Joshua Tree park might take 300 years to recover from shutdown

a climber scales a rock in Joshua Tree National Park

Joshua Tree National Park is getting back to normal staffing levels this week after 34 days of the area, which is bigger than the size of Rhode Island, being left to a handful of employees and volunteers to try to maintain, secure, and keep things from descending into complete and utter chaos. Now, as the park tries to move forward post-shutdown, some say it will take hundreds of years to repair the damage.

During the time of the shutdown, people inside the park toplled gates and posts, took vehicles into areas where off-roading is not allowed, and even damaged or completely destroyed some of the park’s iconic Joshua trees.

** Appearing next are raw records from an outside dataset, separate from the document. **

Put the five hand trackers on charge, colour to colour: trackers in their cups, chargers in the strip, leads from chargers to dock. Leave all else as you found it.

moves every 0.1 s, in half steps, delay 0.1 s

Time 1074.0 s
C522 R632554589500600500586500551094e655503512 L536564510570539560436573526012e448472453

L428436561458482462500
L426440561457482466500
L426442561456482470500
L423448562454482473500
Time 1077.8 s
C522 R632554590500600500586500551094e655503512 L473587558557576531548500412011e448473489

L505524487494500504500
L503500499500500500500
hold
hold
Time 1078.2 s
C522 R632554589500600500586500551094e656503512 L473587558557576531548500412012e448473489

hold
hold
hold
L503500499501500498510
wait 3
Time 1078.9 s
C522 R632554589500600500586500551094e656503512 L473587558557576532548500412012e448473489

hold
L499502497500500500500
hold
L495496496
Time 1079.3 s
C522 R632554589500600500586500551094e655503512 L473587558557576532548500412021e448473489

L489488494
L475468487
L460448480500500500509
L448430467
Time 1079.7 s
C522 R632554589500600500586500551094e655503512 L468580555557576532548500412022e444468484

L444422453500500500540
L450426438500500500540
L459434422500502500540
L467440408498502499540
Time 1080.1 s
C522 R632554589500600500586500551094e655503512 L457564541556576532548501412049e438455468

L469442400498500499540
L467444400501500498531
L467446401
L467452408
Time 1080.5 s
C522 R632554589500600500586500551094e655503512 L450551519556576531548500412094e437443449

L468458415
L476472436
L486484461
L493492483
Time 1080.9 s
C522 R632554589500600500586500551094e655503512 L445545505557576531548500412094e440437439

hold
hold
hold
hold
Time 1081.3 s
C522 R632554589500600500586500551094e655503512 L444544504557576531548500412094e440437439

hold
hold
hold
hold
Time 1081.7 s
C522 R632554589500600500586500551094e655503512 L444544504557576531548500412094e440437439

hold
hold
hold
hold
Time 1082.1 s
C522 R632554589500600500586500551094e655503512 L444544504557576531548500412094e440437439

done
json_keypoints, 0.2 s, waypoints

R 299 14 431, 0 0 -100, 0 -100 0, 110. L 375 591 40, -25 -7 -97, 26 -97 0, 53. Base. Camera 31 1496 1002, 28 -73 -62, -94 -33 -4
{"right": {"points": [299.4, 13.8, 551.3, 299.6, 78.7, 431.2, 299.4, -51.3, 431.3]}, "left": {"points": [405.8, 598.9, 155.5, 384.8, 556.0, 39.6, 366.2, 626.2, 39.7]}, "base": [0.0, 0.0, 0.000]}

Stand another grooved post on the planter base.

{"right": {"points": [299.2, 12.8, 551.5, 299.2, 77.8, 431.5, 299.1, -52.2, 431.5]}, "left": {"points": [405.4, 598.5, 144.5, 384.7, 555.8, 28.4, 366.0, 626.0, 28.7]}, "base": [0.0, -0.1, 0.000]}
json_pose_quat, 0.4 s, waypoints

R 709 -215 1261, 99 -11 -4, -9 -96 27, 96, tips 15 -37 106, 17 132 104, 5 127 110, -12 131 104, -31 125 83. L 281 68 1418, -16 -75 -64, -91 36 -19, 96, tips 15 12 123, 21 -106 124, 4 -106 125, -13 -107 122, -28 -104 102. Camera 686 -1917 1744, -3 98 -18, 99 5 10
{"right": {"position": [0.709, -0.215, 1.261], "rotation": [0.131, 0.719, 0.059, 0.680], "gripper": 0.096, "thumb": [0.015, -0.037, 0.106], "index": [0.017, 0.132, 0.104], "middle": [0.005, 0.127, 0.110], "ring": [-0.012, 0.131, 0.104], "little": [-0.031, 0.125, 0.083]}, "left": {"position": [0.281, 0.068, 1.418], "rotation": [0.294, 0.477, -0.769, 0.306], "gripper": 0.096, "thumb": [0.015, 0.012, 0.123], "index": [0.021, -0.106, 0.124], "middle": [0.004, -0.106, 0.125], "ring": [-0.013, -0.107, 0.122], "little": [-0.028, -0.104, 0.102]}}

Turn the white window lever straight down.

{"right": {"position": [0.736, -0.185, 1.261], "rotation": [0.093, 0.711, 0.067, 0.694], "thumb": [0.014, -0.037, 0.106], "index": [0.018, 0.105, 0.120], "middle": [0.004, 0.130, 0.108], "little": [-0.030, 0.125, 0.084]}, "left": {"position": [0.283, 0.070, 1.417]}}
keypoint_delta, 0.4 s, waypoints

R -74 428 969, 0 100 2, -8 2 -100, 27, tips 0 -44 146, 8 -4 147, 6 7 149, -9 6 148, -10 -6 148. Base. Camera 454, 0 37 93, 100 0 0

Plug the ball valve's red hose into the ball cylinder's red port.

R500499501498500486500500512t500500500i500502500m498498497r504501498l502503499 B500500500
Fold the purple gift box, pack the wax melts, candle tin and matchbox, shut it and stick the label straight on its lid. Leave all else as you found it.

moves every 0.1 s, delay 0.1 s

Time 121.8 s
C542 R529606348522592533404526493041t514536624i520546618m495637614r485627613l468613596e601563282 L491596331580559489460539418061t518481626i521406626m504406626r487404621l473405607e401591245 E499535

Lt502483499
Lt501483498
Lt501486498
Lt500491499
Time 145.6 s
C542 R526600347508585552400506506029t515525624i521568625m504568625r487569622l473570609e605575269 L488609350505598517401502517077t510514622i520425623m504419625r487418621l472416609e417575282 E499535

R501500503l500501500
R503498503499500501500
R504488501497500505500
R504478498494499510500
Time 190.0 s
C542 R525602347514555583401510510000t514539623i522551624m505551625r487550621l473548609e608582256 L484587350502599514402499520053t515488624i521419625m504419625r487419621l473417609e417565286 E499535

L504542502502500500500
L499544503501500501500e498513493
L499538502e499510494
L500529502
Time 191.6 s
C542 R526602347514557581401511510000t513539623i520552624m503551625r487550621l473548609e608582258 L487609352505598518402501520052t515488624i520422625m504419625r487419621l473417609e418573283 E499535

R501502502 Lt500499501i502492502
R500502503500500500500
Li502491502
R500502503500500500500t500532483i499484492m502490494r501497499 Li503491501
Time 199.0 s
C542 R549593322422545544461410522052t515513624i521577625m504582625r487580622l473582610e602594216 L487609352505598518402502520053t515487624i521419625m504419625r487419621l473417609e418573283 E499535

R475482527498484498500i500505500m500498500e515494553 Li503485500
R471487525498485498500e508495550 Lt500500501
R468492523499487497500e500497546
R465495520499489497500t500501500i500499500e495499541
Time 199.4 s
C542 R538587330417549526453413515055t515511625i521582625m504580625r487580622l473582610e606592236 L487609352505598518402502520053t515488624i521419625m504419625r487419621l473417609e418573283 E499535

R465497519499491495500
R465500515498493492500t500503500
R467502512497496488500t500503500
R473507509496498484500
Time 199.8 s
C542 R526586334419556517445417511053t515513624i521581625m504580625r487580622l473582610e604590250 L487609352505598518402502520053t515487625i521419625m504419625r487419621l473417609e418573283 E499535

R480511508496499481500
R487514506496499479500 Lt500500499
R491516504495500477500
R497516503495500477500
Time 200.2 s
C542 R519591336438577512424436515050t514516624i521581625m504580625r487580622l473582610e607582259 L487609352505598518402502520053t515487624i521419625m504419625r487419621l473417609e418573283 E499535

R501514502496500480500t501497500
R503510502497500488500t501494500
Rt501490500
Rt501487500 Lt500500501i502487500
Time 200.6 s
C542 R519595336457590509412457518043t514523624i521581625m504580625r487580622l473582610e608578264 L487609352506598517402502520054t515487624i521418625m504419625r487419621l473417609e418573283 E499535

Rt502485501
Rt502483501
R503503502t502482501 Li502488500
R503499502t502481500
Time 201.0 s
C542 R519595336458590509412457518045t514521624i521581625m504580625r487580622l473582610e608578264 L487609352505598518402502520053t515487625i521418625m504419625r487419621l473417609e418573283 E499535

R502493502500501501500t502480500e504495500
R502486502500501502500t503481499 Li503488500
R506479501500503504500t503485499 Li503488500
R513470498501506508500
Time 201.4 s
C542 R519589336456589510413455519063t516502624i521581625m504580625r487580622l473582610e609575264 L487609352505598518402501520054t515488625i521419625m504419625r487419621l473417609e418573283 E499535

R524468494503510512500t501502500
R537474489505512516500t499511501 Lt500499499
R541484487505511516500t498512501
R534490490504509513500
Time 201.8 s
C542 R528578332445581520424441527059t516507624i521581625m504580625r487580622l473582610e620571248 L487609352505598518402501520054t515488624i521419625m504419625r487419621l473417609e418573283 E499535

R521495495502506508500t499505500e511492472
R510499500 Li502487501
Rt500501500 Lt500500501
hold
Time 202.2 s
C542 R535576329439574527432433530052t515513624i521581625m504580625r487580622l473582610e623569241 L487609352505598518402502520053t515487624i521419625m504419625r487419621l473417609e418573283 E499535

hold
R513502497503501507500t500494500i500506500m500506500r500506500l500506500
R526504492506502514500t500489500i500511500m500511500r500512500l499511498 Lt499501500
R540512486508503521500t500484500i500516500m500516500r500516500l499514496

John Lauretig, a former ranger for Joshua Tree who now runs Friends of Joshua Tree, a nonprofit group that helped to organize volunteers to maintain the park during the shutdown, says that bringing back those trees will take hundreds of years.

“Because these trees are so big and they grow so slowly, it can take hundreds of years for a tree to mature,” Lauretig told the New York Times. “We say they grow an inch a year, and in a wet year it might grow five inches or a foot but in a dry year it might not grow at all.”

Curt Sauer, who was Joshua Tree’s superintendent until retiring in 2010, went even further.

“What’s happened to our park in the last 34 days is irreparable for the next 200 to 300 years,” he said at a rally this weekend (via the Desert Sun).

In addition to the physical damage at the park, Sauer also estimated that Joshua Tree had lost around $800,000 in entrance fees over the course of the shutdown.